Human Value Alignment Instructions: The dataset considers cultural nuances unique to the Chinese-speaking world. It carefully selects seeds from ethics education materials, promotes widely shared human values, and eschews regional beliefs or political content, thus ensuring that the resulting instructions resonate culturally while aligning with ethical standards.
Counterfactual Correction Multi-round Chat: This dataset addresses factual errors and hallucinations in LLM responses. By utilizing role-play dialogues based on a knowledge base, the paper aims to enhance the factual consistency and accuracy of Chinese LLMs.
Leetcode Instructions: Given the significance of code-related instructions, the dataset includes tasks that align with Chinese language processing and span various coding genres.

Empirical Evaluation and Contributions

The empirical evaluation in this paper highlights the importance of In-Context Learning (ICL) for instruction expansion, as well as the strategic use of human verification to bridge cultural gaps in translated datasets. This suggests that a nuanced understanding of the target audience is critical when developing multilingual instruction corpora, thus implying that future research should focus on the cultural and contextual nuances present in the data.

Furthermore, the project outlines several significant contributions to the field:

The construction of one of the most extensive Chinese instruction tuning corpora to date.
A workflow model for future instruction corpus construction that balances automated and manual processes.
Insights into domain-specific pipeline design, crucial for handling different domains like academic exams or human value alignment.

Practical and Theoretical Implications

Practically, COIG data provides a robust foundation for developing Chinese LLMs capable of better instruction comprehension and execution. The project also facilitates further research on improving instructional data quality and diversification in non-English languages.
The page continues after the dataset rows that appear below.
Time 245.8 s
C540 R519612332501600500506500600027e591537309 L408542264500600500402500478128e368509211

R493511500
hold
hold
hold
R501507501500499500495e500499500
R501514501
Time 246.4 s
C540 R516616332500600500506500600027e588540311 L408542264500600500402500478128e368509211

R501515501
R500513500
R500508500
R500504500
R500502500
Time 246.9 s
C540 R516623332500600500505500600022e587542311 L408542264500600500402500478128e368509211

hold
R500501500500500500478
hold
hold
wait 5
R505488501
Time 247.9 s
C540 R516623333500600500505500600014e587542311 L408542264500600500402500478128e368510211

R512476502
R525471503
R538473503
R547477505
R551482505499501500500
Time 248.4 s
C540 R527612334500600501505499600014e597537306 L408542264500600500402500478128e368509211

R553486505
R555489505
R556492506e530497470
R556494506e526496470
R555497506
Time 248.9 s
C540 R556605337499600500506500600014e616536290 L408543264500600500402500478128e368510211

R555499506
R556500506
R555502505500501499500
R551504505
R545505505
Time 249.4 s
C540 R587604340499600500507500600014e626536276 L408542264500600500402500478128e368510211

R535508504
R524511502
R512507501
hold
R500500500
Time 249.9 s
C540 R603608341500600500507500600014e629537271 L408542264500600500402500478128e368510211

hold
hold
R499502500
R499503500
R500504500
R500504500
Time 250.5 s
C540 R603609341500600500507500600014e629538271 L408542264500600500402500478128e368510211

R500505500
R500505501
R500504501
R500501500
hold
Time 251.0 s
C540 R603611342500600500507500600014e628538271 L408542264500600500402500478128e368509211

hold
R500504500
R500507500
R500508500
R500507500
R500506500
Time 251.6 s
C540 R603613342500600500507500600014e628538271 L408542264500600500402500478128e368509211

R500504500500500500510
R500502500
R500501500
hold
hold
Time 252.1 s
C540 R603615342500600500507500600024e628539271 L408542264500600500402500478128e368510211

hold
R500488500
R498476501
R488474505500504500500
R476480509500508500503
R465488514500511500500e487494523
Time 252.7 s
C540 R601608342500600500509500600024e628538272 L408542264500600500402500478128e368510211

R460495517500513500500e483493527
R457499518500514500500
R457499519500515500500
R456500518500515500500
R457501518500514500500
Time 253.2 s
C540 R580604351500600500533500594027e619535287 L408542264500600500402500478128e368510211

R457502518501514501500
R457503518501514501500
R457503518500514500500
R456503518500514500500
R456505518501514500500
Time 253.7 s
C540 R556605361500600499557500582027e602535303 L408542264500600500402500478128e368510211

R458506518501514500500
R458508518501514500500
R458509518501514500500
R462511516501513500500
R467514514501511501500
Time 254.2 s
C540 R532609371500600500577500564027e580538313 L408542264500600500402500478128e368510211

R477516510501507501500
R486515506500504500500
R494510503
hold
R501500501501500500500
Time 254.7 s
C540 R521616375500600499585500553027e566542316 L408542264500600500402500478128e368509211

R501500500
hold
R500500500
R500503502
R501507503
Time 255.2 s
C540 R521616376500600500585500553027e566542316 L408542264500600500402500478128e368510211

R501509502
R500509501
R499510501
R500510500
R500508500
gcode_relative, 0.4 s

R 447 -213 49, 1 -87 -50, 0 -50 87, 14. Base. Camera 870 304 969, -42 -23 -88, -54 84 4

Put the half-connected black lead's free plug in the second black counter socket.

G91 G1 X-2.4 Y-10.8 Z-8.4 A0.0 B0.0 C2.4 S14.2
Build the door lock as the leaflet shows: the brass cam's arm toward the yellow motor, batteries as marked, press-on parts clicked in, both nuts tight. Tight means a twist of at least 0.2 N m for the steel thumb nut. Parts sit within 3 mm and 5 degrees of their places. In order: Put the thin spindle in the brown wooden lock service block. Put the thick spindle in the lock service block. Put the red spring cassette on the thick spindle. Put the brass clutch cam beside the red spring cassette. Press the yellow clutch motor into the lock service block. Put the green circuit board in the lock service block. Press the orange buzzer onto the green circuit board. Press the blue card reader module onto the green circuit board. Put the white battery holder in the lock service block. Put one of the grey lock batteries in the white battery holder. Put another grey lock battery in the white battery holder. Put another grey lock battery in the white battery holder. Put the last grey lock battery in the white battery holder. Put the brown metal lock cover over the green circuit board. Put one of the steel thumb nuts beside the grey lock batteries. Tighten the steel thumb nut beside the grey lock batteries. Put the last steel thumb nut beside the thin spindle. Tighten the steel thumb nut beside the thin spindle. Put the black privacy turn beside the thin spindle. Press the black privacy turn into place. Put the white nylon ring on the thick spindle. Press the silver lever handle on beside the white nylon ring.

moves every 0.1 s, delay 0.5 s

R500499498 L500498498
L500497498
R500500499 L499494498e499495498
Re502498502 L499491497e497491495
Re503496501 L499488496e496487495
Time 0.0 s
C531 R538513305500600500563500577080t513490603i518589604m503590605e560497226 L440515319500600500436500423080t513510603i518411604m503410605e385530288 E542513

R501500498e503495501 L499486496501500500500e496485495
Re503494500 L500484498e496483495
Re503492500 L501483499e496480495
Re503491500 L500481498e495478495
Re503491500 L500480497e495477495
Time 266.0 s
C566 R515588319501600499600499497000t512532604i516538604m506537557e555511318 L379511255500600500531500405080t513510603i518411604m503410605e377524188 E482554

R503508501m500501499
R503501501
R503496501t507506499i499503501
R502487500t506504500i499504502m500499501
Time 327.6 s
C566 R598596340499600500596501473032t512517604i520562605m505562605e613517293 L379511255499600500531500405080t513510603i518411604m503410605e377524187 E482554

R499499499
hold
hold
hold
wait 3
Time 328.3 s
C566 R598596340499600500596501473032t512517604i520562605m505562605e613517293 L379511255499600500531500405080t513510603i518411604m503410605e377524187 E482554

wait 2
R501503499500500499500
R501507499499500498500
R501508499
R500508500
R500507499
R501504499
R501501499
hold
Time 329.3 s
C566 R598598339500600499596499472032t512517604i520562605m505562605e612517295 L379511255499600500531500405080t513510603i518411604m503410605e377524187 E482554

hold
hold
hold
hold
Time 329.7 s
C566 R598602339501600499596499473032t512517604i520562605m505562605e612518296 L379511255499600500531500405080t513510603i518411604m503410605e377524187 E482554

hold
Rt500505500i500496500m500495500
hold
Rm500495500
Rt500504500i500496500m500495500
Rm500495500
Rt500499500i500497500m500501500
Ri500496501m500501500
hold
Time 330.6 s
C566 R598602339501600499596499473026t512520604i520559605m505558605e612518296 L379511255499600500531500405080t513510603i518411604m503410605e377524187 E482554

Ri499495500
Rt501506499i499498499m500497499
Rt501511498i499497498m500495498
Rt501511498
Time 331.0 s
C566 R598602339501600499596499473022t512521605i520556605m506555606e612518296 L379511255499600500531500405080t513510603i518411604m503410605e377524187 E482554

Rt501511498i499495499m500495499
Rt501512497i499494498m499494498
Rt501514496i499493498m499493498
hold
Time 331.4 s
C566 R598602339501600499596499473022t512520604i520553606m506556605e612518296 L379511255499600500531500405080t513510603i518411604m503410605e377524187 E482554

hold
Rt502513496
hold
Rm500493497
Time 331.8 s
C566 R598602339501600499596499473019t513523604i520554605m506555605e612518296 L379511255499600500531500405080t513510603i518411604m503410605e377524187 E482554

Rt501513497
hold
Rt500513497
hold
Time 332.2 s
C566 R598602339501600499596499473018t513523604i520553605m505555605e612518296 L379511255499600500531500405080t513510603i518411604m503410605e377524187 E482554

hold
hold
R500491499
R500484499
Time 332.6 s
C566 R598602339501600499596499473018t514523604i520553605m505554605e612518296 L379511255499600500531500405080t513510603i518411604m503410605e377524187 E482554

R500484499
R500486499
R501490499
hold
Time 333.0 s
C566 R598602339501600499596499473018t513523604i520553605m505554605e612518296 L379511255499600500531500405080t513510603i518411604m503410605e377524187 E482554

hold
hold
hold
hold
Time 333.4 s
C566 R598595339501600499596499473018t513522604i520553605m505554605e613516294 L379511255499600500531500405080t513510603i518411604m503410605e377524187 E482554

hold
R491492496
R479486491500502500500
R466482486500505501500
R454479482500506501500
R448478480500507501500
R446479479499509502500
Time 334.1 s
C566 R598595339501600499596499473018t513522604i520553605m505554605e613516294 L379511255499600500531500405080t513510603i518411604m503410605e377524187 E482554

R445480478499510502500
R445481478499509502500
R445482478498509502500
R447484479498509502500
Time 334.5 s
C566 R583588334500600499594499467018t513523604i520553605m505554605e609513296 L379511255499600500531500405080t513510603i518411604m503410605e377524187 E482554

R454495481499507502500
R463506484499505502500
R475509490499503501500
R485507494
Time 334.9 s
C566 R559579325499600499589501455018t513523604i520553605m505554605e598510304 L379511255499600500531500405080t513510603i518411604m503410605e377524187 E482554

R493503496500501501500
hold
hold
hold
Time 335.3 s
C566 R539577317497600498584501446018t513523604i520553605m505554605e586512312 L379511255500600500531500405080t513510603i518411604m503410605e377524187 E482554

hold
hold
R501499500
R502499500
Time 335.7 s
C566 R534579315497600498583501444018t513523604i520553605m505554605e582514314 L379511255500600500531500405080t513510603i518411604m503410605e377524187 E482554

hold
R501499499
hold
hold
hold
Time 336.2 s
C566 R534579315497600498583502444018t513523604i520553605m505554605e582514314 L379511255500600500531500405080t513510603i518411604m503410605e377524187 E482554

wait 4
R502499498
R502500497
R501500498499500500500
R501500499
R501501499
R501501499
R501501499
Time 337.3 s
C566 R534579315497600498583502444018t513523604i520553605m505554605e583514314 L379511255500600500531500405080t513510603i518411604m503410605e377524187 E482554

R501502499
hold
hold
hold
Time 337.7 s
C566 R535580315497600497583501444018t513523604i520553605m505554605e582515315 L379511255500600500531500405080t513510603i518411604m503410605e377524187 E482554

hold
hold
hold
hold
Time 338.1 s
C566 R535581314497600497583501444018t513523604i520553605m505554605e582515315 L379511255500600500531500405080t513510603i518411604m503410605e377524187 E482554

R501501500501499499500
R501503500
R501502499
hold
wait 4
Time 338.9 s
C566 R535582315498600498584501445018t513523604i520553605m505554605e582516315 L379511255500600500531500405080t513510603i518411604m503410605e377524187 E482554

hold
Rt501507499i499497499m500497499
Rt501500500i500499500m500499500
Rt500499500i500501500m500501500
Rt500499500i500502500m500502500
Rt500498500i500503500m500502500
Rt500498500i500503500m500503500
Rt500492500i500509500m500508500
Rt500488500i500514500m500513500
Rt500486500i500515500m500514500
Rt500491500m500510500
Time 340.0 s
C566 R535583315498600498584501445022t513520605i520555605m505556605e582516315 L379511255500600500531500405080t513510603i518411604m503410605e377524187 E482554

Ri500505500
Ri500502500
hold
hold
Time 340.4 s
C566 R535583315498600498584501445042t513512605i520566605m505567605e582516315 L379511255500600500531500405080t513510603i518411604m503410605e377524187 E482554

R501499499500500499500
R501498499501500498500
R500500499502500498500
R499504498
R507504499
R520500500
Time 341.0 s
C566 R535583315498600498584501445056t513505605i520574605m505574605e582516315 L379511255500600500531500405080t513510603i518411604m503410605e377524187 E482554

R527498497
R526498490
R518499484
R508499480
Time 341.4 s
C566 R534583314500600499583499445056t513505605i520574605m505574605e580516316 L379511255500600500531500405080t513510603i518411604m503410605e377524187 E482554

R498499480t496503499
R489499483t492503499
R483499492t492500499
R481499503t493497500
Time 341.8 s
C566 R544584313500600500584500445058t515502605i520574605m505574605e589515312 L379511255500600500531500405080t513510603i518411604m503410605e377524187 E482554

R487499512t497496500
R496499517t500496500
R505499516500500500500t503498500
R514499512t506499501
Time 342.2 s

Theoretically, the paper opens discussions on potential algorithmic improvements. For instance, the disparity in instruction utility suggests the need for active learning methodologies to identify the most informative data samples. Additionally, overcoming gradient interference during instruction tuning may improve model convergence and performance.

Concluding Thoughts

In summary, the COIG project presents a meticulously constructed dataset that provides a substantial contribution to Chinese instruction tuning for LLMs. While acknowledging the project's early phase, the document emphasizes a commitment to continual updates and invites collaboration. Future research can build upon this foundation, exploring more advanced or specialized tuning strategies and data curation methods, potentially extending the concepts discussed to other languages and cultures.